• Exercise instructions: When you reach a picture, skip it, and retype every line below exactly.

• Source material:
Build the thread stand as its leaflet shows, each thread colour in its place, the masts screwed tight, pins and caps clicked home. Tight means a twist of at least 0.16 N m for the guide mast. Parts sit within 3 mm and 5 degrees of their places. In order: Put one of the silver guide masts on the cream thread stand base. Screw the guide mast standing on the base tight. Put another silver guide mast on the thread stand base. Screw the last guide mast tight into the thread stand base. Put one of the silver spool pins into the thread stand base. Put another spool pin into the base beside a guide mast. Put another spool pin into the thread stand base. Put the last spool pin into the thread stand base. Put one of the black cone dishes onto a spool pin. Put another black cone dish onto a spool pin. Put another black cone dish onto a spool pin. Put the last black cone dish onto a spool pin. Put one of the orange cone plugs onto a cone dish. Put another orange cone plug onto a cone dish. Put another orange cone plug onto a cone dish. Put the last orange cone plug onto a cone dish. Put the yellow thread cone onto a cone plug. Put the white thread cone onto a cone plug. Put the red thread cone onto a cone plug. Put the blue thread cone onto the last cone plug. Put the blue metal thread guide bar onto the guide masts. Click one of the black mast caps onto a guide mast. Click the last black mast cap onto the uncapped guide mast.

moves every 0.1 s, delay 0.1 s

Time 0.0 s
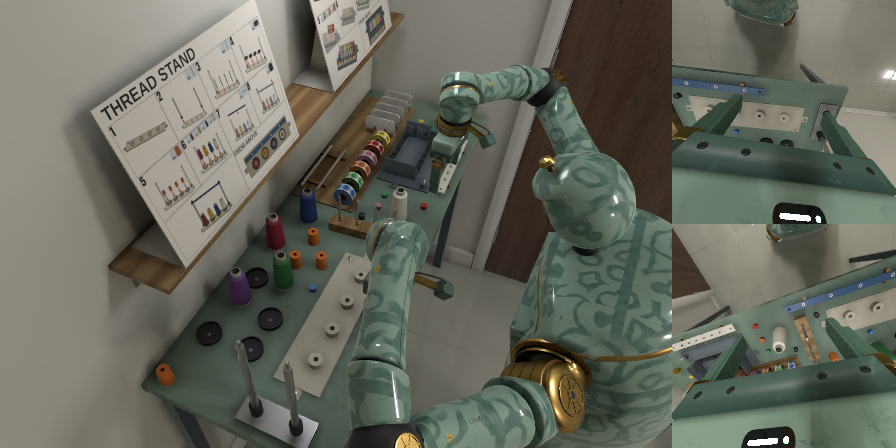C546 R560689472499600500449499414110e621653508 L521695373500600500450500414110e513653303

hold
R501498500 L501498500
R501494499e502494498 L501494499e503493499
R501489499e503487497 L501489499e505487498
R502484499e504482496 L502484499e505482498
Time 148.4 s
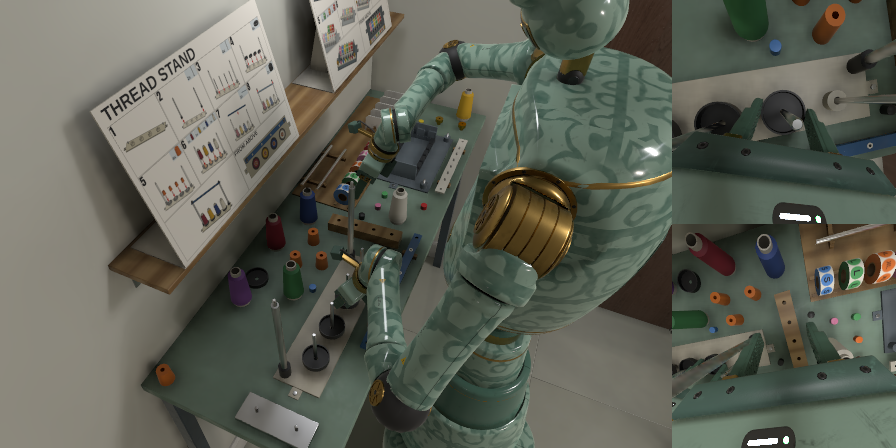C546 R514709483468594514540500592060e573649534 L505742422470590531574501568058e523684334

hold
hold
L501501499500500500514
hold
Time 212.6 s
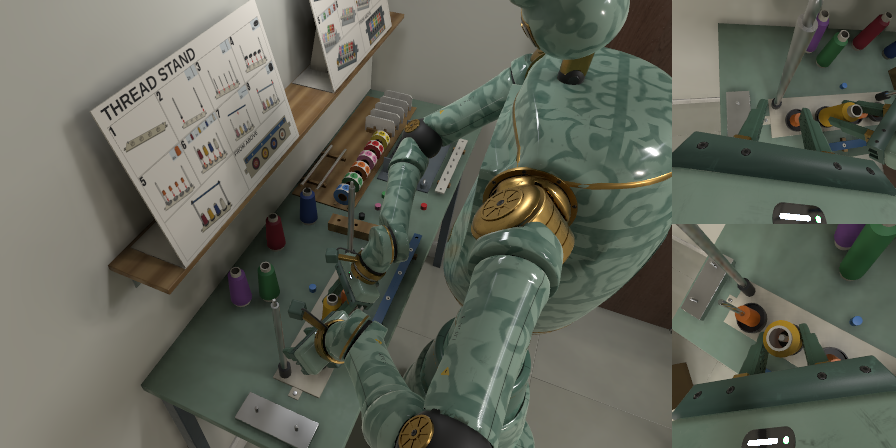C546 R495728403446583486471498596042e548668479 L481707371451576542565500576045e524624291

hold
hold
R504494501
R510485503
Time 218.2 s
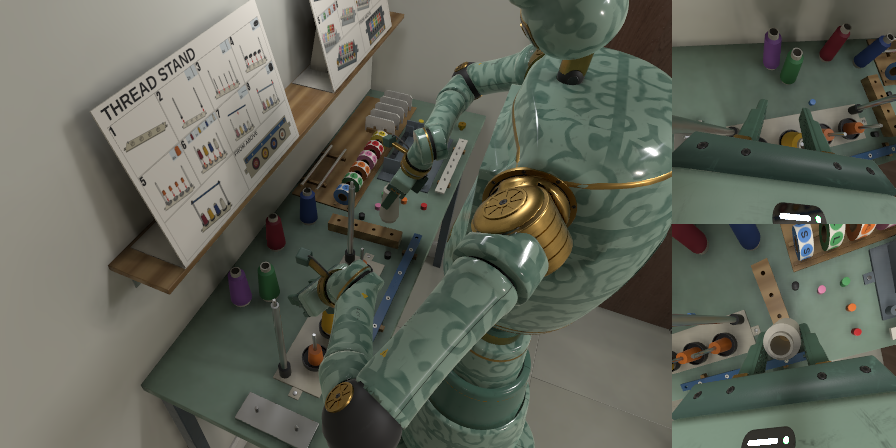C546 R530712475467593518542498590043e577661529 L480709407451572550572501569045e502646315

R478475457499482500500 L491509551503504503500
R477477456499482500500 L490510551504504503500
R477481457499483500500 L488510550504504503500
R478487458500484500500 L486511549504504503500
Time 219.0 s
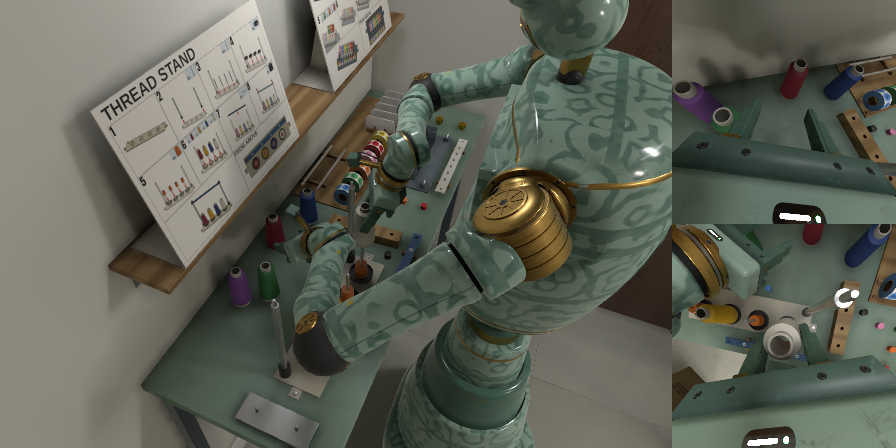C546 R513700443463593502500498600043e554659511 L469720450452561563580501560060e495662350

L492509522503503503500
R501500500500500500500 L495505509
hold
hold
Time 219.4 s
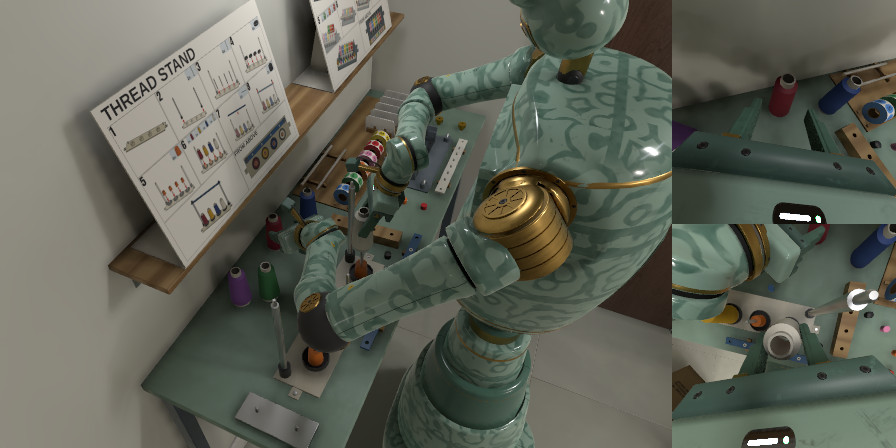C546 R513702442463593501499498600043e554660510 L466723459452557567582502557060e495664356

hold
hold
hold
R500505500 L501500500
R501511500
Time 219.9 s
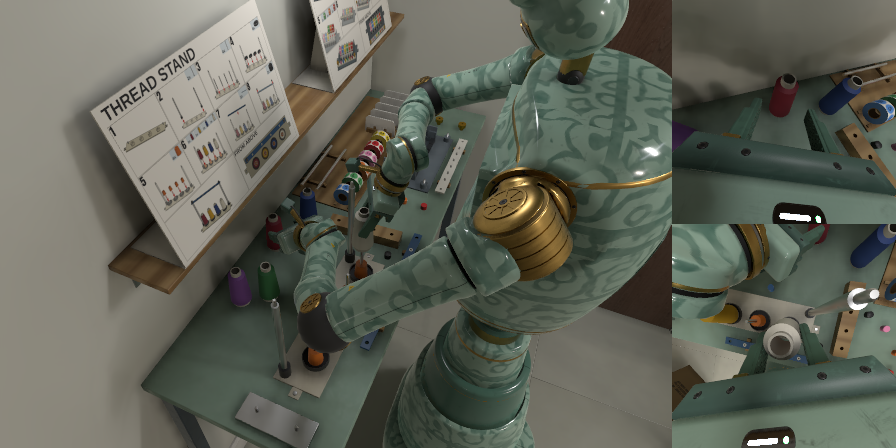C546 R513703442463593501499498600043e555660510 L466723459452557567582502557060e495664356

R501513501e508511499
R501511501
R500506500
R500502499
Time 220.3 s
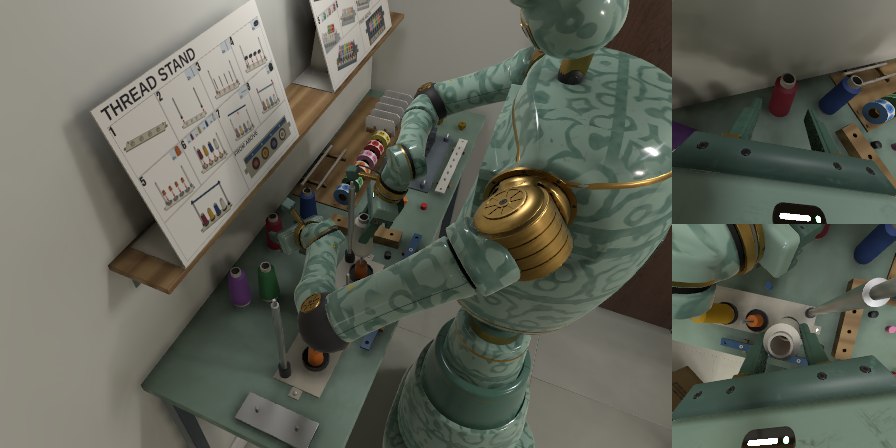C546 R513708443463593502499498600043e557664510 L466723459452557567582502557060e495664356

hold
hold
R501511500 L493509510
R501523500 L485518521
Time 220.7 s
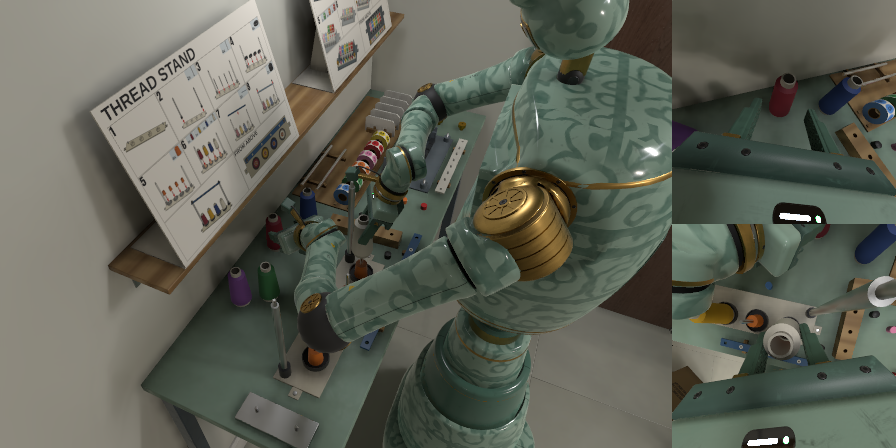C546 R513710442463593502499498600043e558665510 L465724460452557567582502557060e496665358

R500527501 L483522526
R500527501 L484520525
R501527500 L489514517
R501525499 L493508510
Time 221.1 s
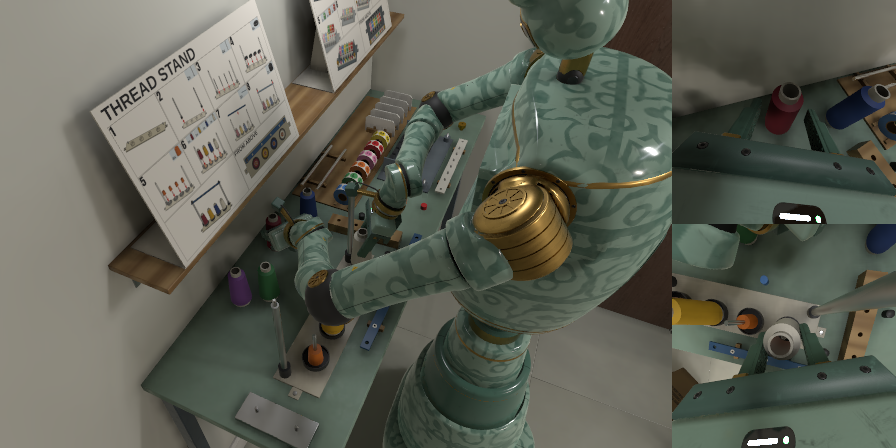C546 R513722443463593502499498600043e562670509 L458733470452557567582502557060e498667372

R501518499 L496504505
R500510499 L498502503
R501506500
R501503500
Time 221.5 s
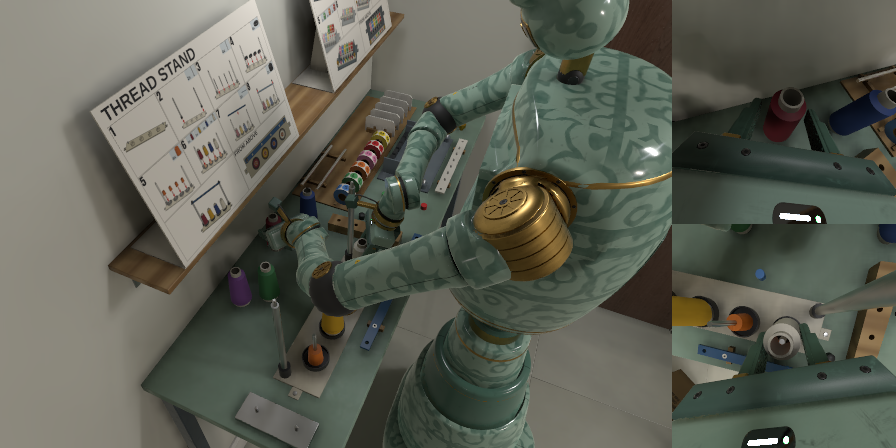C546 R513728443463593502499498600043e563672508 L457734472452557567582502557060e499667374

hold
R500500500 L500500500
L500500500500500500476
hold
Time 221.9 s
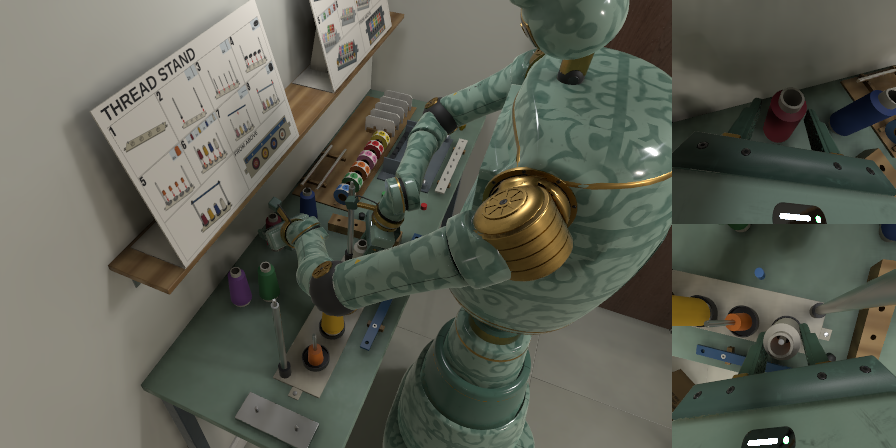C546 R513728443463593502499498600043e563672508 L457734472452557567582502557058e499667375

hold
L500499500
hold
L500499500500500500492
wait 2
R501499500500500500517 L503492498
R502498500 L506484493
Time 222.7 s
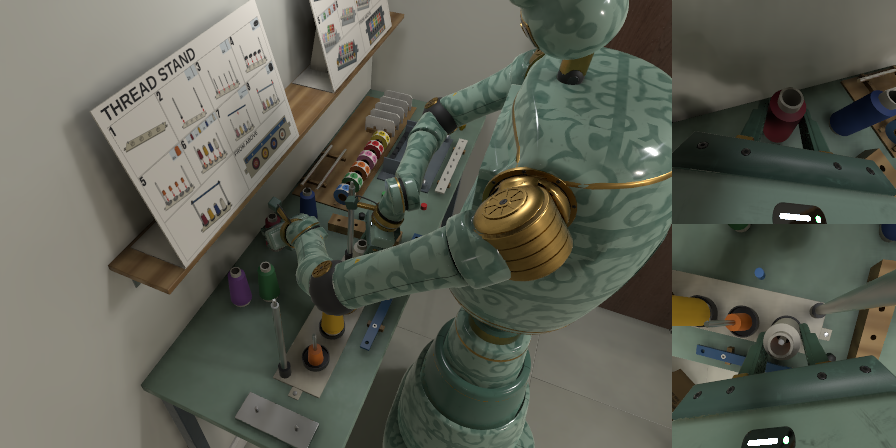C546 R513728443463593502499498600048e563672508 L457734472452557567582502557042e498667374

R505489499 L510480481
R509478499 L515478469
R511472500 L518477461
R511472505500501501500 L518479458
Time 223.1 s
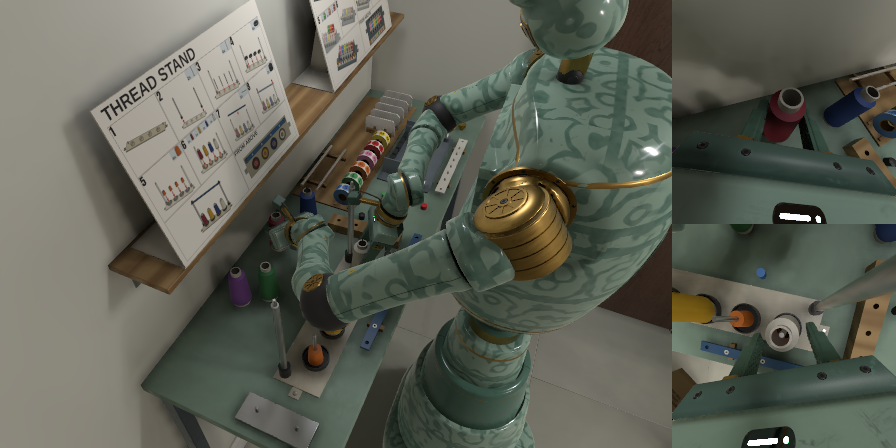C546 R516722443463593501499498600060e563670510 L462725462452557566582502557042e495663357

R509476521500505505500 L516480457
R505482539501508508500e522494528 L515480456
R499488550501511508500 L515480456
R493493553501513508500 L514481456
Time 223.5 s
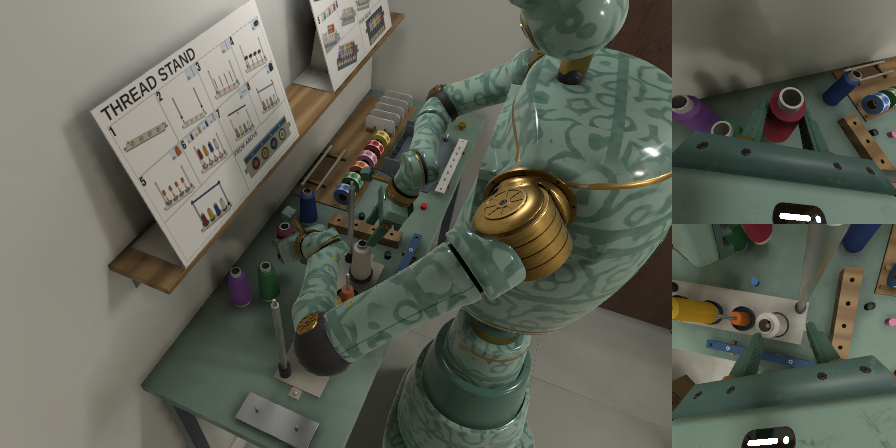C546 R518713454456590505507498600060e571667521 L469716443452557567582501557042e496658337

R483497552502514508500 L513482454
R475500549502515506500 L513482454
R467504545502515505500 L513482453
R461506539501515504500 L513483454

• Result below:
Build the thread stand as its leaflet shows, each thread colour in its place, the masts screwed tight, pins and caps clicked home. Tight means a twist of at least 0.16 N m for the guide mast. Parts sit within 3 mm and 5 degrees of their places. In order: Put one of the silver guide masts on the cream thread stand base. Screw the guide mast standing on the base tight. Put another silver guide mast on the thread stand base. Screw the last guide mast tight into the thread stand base. Put one of the silver spool pins into the thread stand base. Put another spool pin into the base beside a guide mast. Put another spool pin into the thread stand base. Put the last spool pin into the thread stand base. Put one of the black cone dishes onto a spool pin. Put another black cone dish onto a spool pin. Put another black cone dish onto a spool pin. Put the last black cone dish onto a spool pin. Put one of the orange cone plugs onto a cone dish. Put another orange cone plug onto a cone dish. Put another orange cone plug onto a cone dish. Put the last orange cone plug onto a cone dish. Put the yellow thread cone onto a cone plug. Put the white thread cone onto a cone plug. Put the red thread cone onto a cone plug. Put the blue thread cone onto the last cone plug. Put the blue metal thread guide bar onto the guide masts. Click one of the black mast caps onto a guide mast. Click the last black mast cap onto the uncapped guide mast.

moves every 0.1 s, delay 0.1 s

Time 0.0 s
C546 R560689472499600500449499414110e621653508 L521695373500600500450500414110e513653303

hold
R501498500 L501498500
R501494499e502494498 L501494499e503493499
R501489499e503487497 L501489499e505487498
R502484499e504482496 L502484499e505482498
Time 148.4 s
C546 R514709483468594514540500592060e573649534 L505742422470590531574501568058e523684334

hold
hold
L501501499500500500514
hold
Time 212.6 s
C546 R495728403446583486471498596042e548668479 L481707371451576542565500576045e524624291

hold
hold
R504494501
R510485503
Time 218.2 s
C546 R530712475467593518542498590043e577661529 L480709407451572550572501569045e502646315

R478475457499482500500 L491509551503504503500
R477477456499482500500 L490510551504504503500
R477481457499483500500 L488510550504504503500
R478487458500484500500 L486511549504504503500
Time 219.0 s
C546 R513700443463593502500498600043e554659511 L469720450452561563580501560060e495662350

L492509522503503503500
R501500500500500500500 L495505509
hold
hold
Time 219.4 s
C546 R513702442463593501499498600043e554660510 L466723459452557567582502557060e495664356

hold
hold
hold
R500505500 L501500500
R501511500
Time 219.9 s
C546 R513703442463593501499498600043e555660510 L466723459452557567582502557060e495664356

R501513501e508511499
R501511501
R500506500
R500502499
Time 220.3 s
C546 R513708443463593502499498600043e557664510 L466723459452557567582502557060e495664356

hold
hold
R501511500 L493509510
R501523500 L485518521
Time 220.7 s
C546 R513710442463593502499498600043e558665510 L465724460452557567582502557060e496665358

R500527501 L483522526
R500527501 L484520525
R501527500 L489514517
R501525499 L493508510
Time 221.1 s
C546 R513722443463593502499498600043e562670509 L458733470452557567582502557060e498667372

R501518499 L496504505
R500510499 L498502503
R501506500
R501503500
Time 221.5 s
C546 R513728443463593502499498600043e563672508 L457734472452557567582502557060e499667374

hold
R500500500 L500500500
L500500500500500500476
hold
Time 221.9 s
C546 R513728443463593502499498600043e563672508 L457734472452557567582502557058e499667375

hold
L500499500
hold
L500499500500500500492
wait 2
R501499500500500500517 L503492498
R502498500 L506484493
Time 222.7 s
C546 R513728443463593502499498600048e563672508 L457734472452557567582502557042e498667374

R505489499 L510480481
R509478499 L515478469
R511472500 L518477461
R511472505500501501500 L518479458
Time 223.1 s
C546 R516722443463593501499498600060e563670510 L462725462452557566582502557042e495663357

R509476521500505505500 L516480457
R505482539501508508500e522494528 L515480456
R499488550501511508500 L515480456
R493493553501513508500 L514481456
Time 223.5 s
C546 R518713454456590505507498600060e571667521 L469716443452557567582501557042e496658337

R483497552502514508500 L513482454
R475500549502515506500 L513482454
R467504545502515505500 L513482453
R461506539501515504500 L513483454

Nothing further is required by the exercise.